Setting an alert when “binlog lag” exceeds a threshold¶

The server does not expose a “lag in seconds” metric. To alert when stored data is too far behind:

Define “lag” in a way you can measure: for example, “latest event timestamp in storage is more than 5 minutes before now.”
Periodically run a script or job that:
Calls search_by_timestamp with a timestamp from a few minutes ago (or the current time), or reads the latest metadata file in storage to get the latest max_timestamp.
Compares that timestamp to the current time.
If the difference exceeds your threshold (for example, 5 minutes), trigger an alert.
Run the script from your monitoring system (Cron plus a script that exits non-zero and is picked up by your alerting, or a Datadog/Prometheus custom check that runs the script and reports a metric or event).

That approach gives you “lag” based on event timestamps in storage, not on the source server’s current position. For stricter alignment with the source, you would need to compare source binlog position to stored position; that requires querying the source (for example, SHOW BINARY LOG STATUS) and comparing to stored metadata, which is outside the scope of this document.

Alerting¶

Do not rely only on tailing logs. Alert on anomalies: stalled streaming, process down, and storage or connection failures. The following Prometheus alerting rules are examples you can add to your Prometheus or Alertmanager config. The metric names assume the server (or a custom exporter you run) exposes a last-flush timestamp; if your deployment does not expose that metric yet, implement an exporter that reads the latest flush time from storage metadata and exposes it, or use the binlog lag script in this page to drive a metric and alert on that.

Prometheus alert rule: streaming stalled¶

Alert when no successful flush has occurred for more than 10 minutes (streaming likely stalled or process stuck):

groups:
  - name: binlog_server
    rules:
      - alert: BinlogServerStalled
        expr: time() - binlog_server_last_flush_timestamp_seconds > 600
        for: 5m
        labels:
          severity: warning
        annotations:
          summary: "Binlog streaming has stalled for more than 10 minutes."
          description: "No flush to storage in 600+ seconds. Check process liveness, source connectivity, and storage (disk/S3) errors."

Adjust the threshold (600), for duration, and labels to match your environment. The metric binlog_server_last_flush_timestamp_seconds must be the Unix timestamp of the last successful checkpoint flush. The application does not expose this metric. Use a sidecar or cron job that reads storage metadata: for example, the modification time of the current binlog file’s .json metadata file, or the latest file’s max_timestamp (event time) converted to Unix seconds, then expose it via a Prometheus exporter or pushgateway.

Other alerts to consider¶

Process down.

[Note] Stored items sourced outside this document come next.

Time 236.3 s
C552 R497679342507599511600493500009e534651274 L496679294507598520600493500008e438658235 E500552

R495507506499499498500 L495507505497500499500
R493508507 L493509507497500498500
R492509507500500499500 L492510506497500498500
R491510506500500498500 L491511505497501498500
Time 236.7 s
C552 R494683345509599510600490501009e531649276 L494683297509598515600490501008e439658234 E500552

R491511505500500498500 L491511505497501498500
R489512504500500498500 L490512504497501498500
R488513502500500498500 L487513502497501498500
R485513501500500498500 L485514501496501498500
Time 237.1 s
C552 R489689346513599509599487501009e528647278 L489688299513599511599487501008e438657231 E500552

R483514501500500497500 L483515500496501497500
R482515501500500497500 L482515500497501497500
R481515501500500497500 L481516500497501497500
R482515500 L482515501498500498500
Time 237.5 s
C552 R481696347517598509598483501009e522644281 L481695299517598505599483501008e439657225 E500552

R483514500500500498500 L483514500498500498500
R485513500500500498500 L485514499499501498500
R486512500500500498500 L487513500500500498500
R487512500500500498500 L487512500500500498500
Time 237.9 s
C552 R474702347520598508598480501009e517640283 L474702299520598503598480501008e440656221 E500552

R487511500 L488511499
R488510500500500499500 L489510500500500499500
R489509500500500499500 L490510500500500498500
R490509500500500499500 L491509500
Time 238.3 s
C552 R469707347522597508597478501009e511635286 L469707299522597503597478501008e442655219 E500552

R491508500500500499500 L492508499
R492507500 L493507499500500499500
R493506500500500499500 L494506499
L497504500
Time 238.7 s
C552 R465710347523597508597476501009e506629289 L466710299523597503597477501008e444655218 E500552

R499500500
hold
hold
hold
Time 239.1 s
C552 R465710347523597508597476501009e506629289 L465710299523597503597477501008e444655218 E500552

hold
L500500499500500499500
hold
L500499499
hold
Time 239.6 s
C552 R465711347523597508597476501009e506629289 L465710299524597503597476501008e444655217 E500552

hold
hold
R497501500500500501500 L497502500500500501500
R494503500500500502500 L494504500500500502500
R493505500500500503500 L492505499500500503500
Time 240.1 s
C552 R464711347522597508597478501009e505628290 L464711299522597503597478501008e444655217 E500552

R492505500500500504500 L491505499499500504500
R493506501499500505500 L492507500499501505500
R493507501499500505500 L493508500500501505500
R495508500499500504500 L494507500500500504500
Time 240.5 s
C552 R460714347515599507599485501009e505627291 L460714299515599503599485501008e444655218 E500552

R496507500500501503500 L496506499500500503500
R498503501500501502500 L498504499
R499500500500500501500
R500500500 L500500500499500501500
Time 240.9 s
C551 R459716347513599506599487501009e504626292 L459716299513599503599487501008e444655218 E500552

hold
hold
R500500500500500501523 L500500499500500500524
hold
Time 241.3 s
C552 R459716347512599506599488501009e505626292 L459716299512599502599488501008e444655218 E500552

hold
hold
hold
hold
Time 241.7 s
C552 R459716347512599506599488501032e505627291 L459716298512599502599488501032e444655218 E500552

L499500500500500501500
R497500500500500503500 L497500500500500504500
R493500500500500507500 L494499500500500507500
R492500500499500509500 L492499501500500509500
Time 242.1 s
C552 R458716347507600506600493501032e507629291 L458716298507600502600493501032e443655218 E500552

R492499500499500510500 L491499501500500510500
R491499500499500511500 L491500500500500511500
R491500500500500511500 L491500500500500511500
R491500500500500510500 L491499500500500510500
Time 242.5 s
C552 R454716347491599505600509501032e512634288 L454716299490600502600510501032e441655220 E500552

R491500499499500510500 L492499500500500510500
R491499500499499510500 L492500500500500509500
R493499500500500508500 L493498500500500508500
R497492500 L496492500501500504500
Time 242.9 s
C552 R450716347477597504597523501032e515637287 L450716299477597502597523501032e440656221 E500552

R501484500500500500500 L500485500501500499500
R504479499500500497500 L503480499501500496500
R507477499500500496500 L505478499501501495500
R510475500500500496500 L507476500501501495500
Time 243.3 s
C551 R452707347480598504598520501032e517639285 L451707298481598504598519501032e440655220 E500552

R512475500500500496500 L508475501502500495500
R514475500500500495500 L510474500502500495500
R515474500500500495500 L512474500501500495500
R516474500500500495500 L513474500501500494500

Alert when the Binary Log Server process or pod is not running (for example, up == 0 on the process scrape target, or Kubernetes pod not ready).
Repeated restarts. Alert when the process or container restart count increases rapidly (for example, crash loop).
Disk full or S3 write failures. Alert on log patterns or metrics that indicate storage write errors (if exposed or inferred from logs).

Summary¶

Logging. Set logger.file to "" for stdout and feed stdout into your log pipeline (journald, Docker logs, file tail, or a shipper). Use logger.level to control verbosity.
Monitoring. Watch process liveness, log messages for errors, storage growth, and (if needed) a custom “lag” check based on timestamps in storage.
Alerting. Alert on anomalies: use Prometheus rules such as BinlogServerStalled (no flush for 10+ minutes), process down, restarts, and storage errors. Do not rely on tailing logs alone.